The förecast 2.0 project addresses its scalability in terms of computational development, geoprocessing optimization, and business model.
To improve the current functionalities of förecast and to address its scalability objectives, förecast 2.0 will improve the architecture and procedures under a Big Data framework and integrate procedures and protocols to upgrade forest inventory using LiDAR data. förecast has a module devoted to forest monitoring (change detection) using Sentinel-2 satellite imagery. förecast 2.0 pretends to analize the large-scale, geospatial data, greatly reducing the time required for computation.
Thank to EUHubs4Data, we have been able to give a big step forward with forecast. This step has been possible through the use of the improvements in the platform architecture and the supercomputation power, that will boost förecast’s solutions.
Main Results of the 1st stage of the programme: Architecture enhancement (development and optimization of the forest inventory solver and redesigning of the architecture to minimize procedures), establishment of hierarchies of master and slaves to solve inventories and development and application of algorithms in the new architecture, especially monthly estimates with multivariable and paralleled processing.
The main objective is to improve the current functionalities of förecast in terms of computational development, geoprocessing optimisation, and business model.
- An intelligent workflow architecture to combine the different image layers and forestry algorithms, that reflects the real situation of every forest.
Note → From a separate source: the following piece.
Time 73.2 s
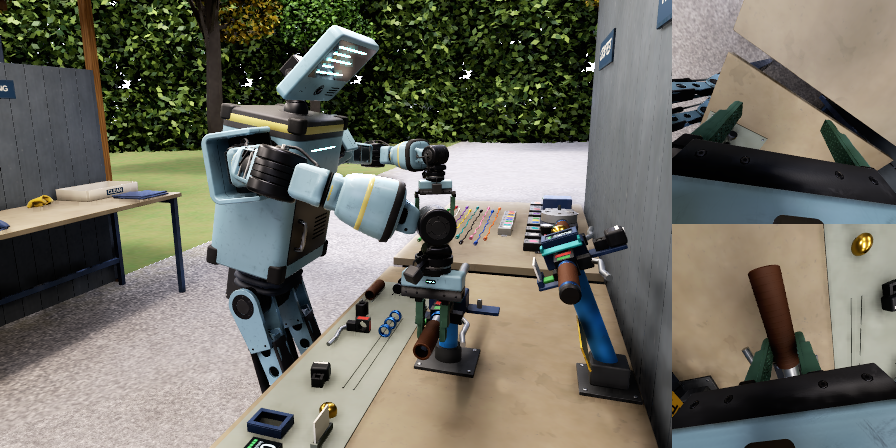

- Automatic and on demand processes to increase the simultaneous working capacity of the platform.
- förecast 2.0 offers real-time information of forest characteristics and changes. This functionality is key for the reduction of the risk of forest fires. Lost forest areas and their associated biodiversity may be avoided with proper forest information and subsequent decision making.
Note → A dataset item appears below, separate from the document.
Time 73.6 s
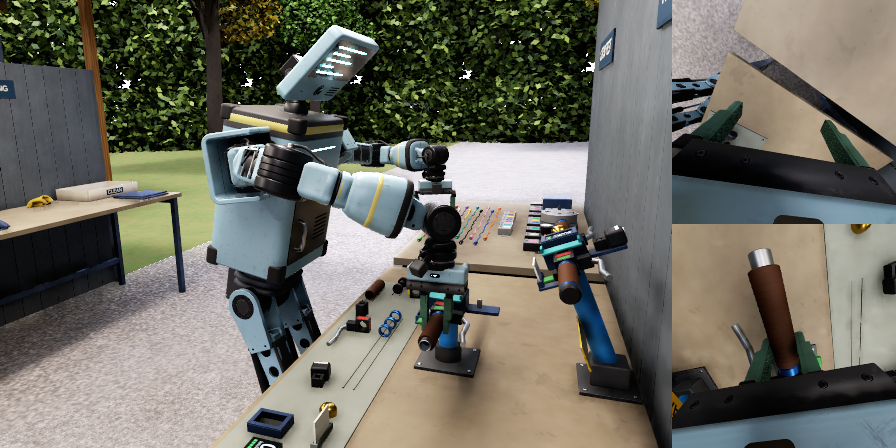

- A data-driven Sustainable Forest Management is proven to optimize the carbon uptake of the forests, that account for absorbing around the 10% of the global emissions in Europe.
- Real-time and precise forest information allows better decisions and, subsequently, leads to more resilient but, also, profitable forests.
A fully updated version of forecast to cope with a future high demand enhancing computation and geospatial capabilities, as well as developing business tools for an optimal commercial roadmap.
KPI 1: Scaling services in forest LiDAR inventory. KPI 2: Spatial geoprocessing modelling for forest monitoring service. KPI 3: Big Data geoprocessing application. KPI 4: Business innovation consulting.